The subunit molar mass of hemoglobin was established in the 19th century by chemical analysis, the tetramer structure by osmotic pressure determination in 1924 and by the newly developed analytical ultracentrifuge in 1926, which became a powerful tool for biological macromolecule molar mass determinations. The Svedberg equation was derived by eliminating the translational friction coefficient relating to sedimentation and diffusion in the ultracentrifuge in a strictly solute/solvent vanishing concentration two-component system analysis. A differential equation describing the radial equilibrium concentration distribution in the ultracentrifuge was also derived, both yielding the buoyant molar mass (1-nu2rho)M2 term. Many years later it was realized that solutions of biological macromolecules are multicomponent systems and the two-component analysis leads to minor or major erroneous results. Thermodynamic derivation of an equation for multicomponent systems redefines the buoyant molar mass terms by (deltarho/deltac2)muM2, leading to correct molar mass (g/mol) values following determination of the density increment at constant chemical potentials of diffusible solutes, and powerfully connects the analytical sedimentation equation to the osmotic pressure concentration derivative and, in a broad complementary sense, to light, X-ray and neutron scattering experiments. Macromolecular interactions can be studied with high precision and solute-solvent interactions yield powerful information relating to "thermodynamic" hydration, closely related to hydration derived from X-ray diffraction, as well as solute-cosolute interactions. A series of examples is given to demonstrate the correctness and usefulness of the thermodynamic multicomponent system approach. It is a strange fact that in current analytical ultracentrifugation analysis the elegant and powerful multicomponent solution technology is almost totally disregarded and the classical limited validity Svedberg approach is used uniquely.     

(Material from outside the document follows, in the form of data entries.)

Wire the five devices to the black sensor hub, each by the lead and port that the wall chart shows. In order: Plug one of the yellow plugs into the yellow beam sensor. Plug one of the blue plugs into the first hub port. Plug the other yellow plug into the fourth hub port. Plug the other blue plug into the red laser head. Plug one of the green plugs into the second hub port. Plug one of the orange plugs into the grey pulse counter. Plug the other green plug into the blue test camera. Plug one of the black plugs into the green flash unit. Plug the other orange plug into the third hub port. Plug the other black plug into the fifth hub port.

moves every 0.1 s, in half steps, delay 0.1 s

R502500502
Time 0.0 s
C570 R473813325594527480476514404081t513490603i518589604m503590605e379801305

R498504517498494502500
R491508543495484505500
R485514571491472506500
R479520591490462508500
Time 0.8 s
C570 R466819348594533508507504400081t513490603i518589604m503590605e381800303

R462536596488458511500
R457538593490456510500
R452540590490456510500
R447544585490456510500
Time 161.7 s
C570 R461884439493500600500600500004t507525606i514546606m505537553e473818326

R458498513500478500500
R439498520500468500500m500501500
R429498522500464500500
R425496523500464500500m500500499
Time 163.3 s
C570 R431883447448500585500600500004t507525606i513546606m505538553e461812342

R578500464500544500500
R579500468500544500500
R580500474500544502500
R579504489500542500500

Analysis of protein self-association under conditions of the thermodynamic non-ideality

Analysis of protein-protein interactions in highly concentrated solutions requires a consideration of the non-ideality in such solutions which is expressed by the virial coefficients. Different equations are presented to estimate effects of the thermodynamic non-ideality on the macromolecular interaction of self-associating proteins in sedimentation equilibrium experiments. Usually the influence of thermodynamic non-ideal behavior are described by concentration power series. The convergence of such power series is limited at high solute concentration. When expressing the thermodynamic non-ideality by an activity power series this disadvantage can be minimized. The developed centrifuge equations are the basis for a global analysis to estimate equilibrium constants and the corresponding thermodynamic activities of the reactants. Based on fit analysis of synthetic concentration profiles it was established that marked deviations from the expected association constants are observed for proteins with strong association forces between solute molecules. Considerable differences were also observed in weakly interacting systems. This was due to the excluded volume of the protein which is similar in magnitude to the binding constant. For interactions with moderate affinities values extremely close to the true binding values were obtained, as confirmed by experimental results with concanavalin A.